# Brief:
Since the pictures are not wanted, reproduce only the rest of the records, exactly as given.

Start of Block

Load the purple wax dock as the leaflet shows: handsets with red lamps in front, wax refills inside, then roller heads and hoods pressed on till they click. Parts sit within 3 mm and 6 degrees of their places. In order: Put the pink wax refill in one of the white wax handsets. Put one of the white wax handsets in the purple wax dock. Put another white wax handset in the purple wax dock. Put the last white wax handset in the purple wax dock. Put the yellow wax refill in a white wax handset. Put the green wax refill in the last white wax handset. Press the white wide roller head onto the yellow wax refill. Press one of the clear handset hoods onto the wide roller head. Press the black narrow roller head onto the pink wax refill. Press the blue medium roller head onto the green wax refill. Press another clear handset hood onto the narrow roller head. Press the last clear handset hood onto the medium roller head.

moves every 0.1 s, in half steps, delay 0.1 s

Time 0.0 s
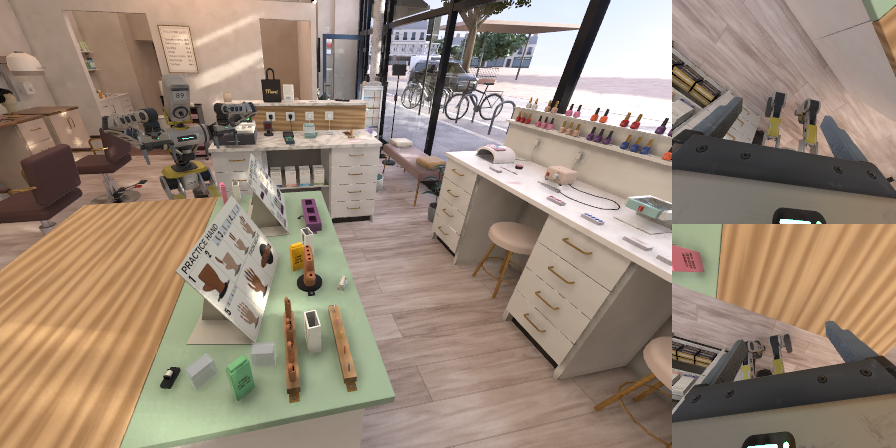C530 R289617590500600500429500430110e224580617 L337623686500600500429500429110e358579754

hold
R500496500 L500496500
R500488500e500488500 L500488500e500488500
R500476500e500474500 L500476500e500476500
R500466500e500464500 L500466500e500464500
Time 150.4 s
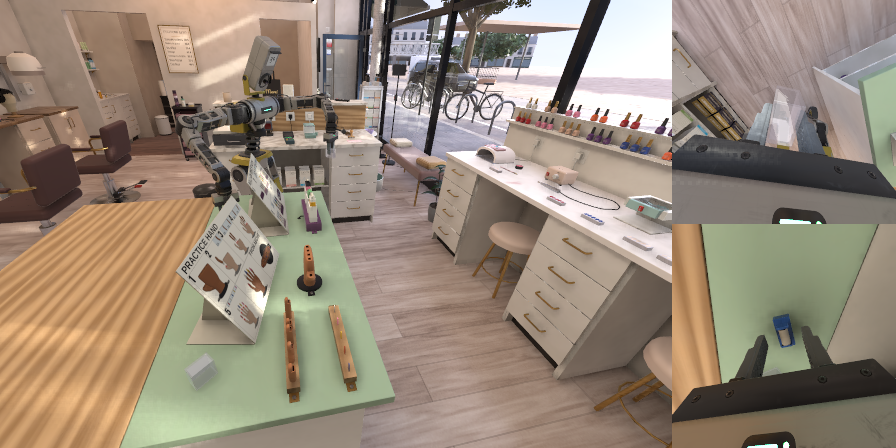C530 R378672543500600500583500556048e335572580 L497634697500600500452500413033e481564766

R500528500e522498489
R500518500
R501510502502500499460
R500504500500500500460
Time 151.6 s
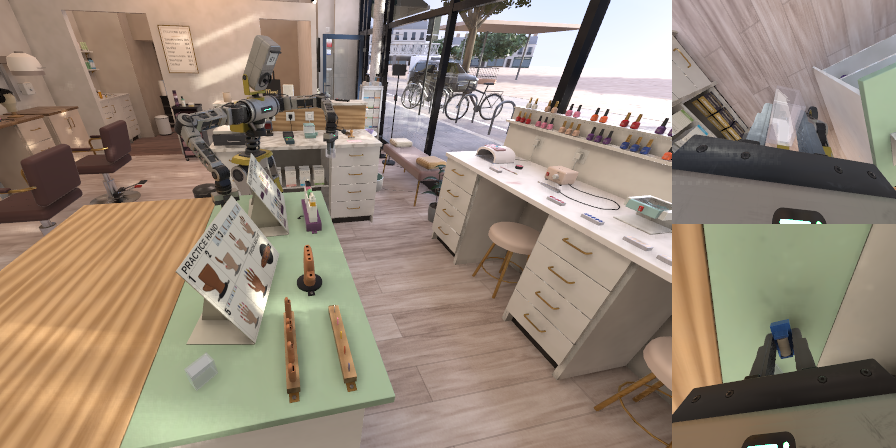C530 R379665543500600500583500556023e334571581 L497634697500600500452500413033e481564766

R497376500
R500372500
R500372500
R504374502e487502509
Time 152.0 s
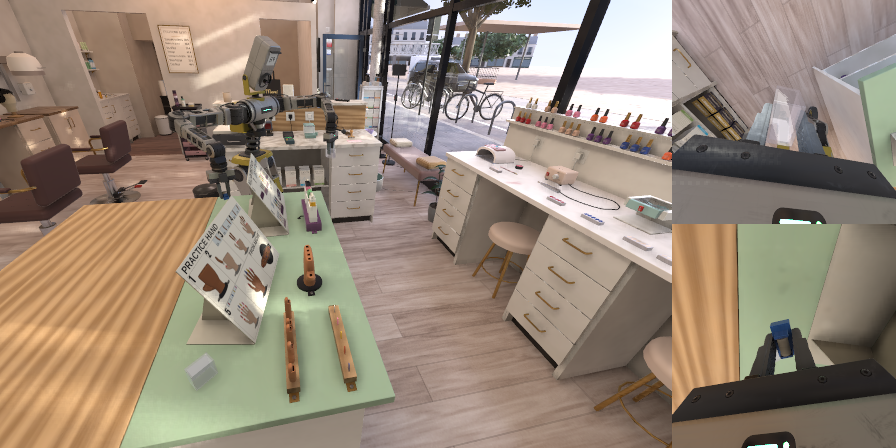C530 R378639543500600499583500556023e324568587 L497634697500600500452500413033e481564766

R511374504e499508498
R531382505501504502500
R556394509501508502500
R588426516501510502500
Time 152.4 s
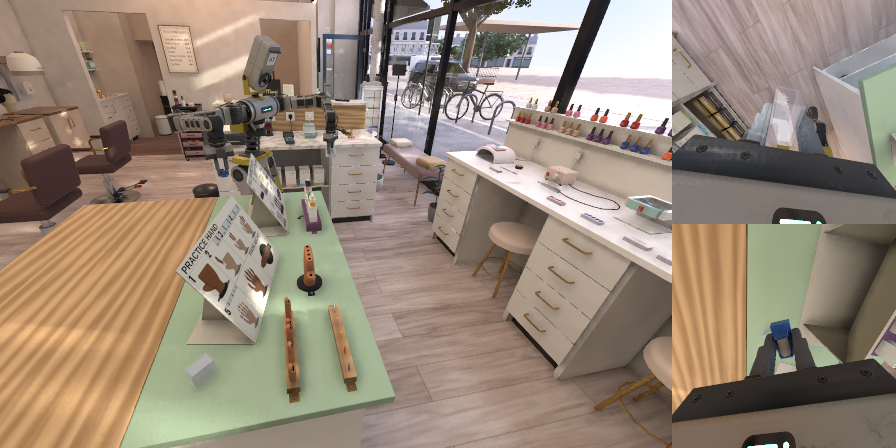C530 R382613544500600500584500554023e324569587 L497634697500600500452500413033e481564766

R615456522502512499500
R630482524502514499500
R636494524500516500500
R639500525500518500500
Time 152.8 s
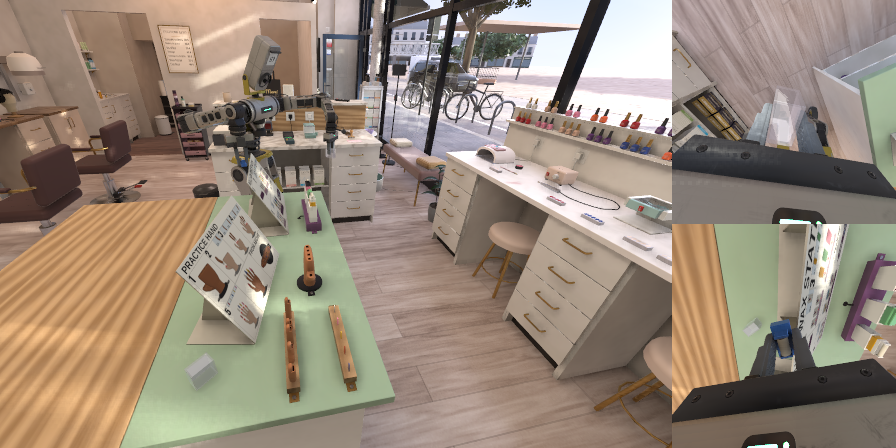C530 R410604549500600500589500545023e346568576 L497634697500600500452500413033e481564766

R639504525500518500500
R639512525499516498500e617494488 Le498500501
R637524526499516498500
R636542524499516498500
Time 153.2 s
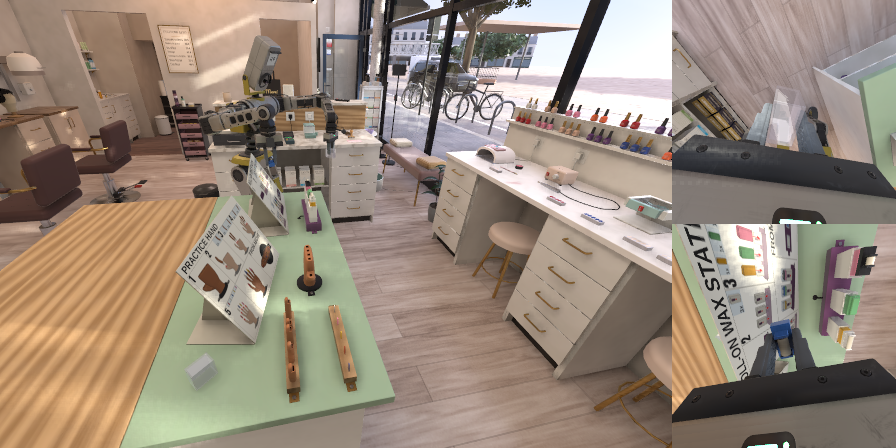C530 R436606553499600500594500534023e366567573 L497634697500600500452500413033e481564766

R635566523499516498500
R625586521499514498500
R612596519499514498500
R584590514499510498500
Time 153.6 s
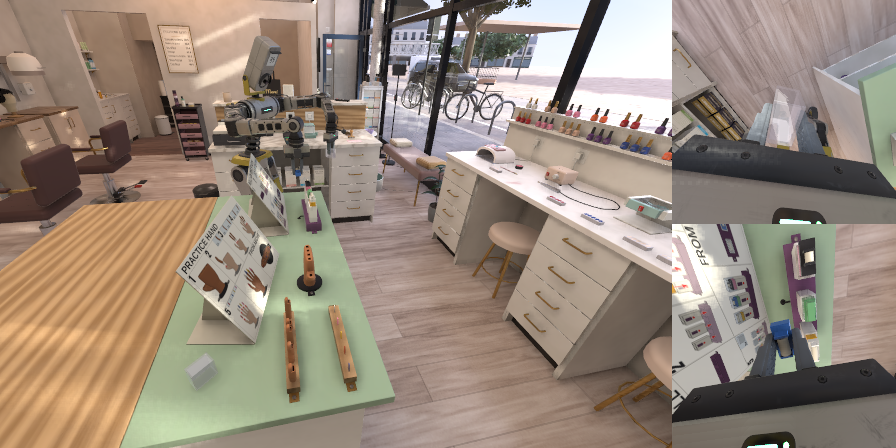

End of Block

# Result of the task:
Load the purple wax dock as the leaflet shows: handsets with red lamps in front, wax refills inside, then roller heads and hoods pressed on till they click. Parts sit within 3 mm and 6 degrees of their places. In order: Put the pink wax refill in one of the white wax handsets. Put one of the white wax handsets in the purple wax dock. Put another white wax handset in the purple wax dock. Put the last white wax handset in the purple wax dock. Put the yellow wax refill in a white wax handset. Put the green wax refill in the last white wax handset. Press the white wide roller head onto the yellow wax refill. Press one of the clear handset hoods onto the wide roller head. Press the black narrow roller head onto the pink wax refill. Press the blue medium roller head onto the green wax refill. Press another clear handset hood onto the narrow roller head. Press the last clear handset hood onto the medium roller head.

moves every 0.1 s, in half steps, delay 0.1 s

Time 0.0 s
C530 R289617590500600500429500430110e224580617 L337623686500600500429500429110e358579754

hold
R500496500 L500496500
R500488500e500488500 L500488500e500488500
R500476500e500474500 L500476500e500476500
R500466500e500464500 L500466500e500464500
Time 150.4 s
C530 R378672543500600500583500556048e335572580 L497634697500600500452500413033e481564766

R500528500e522498489
R500518500
R501510502502500499460
R500504500500500500460
Time 151.6 s
C530 R379665543500600500583500556023e334571581 L497634697500600500452500413033e481564766

R497376500
R500372500
R500372500
R504374502e487502509
Time 152.0 s
C530 R378639543500600499583500556023e324568587 L497634697500600500452500413033e481564766

R511374504e499508498
R531382505501504502500
R556394509501508502500
R588426516501510502500
Time 152.4 s
C530 R382613544500600500584500554023e324569587 L497634697500600500452500413033e481564766

R615456522502512499500
R630482524502514499500
R636494524500516500500
R639500525500518500500
Time 152.8 s
C530 R410604549500600500589500545023e346568576 L497634697500600500452500413033e481564766

R639504525500518500500
R639512525499516498500e617494488 Le498500501
R637524526499516498500
R636542524499516498500
Time 153.2 s
C530 R436606553499600500594500534023e366567573 L497634697500600500452500413033e481564766

R635566523499516498500
R625586521499514498500
R612596519499514498500
R584590514499510498500
Time 153.6 s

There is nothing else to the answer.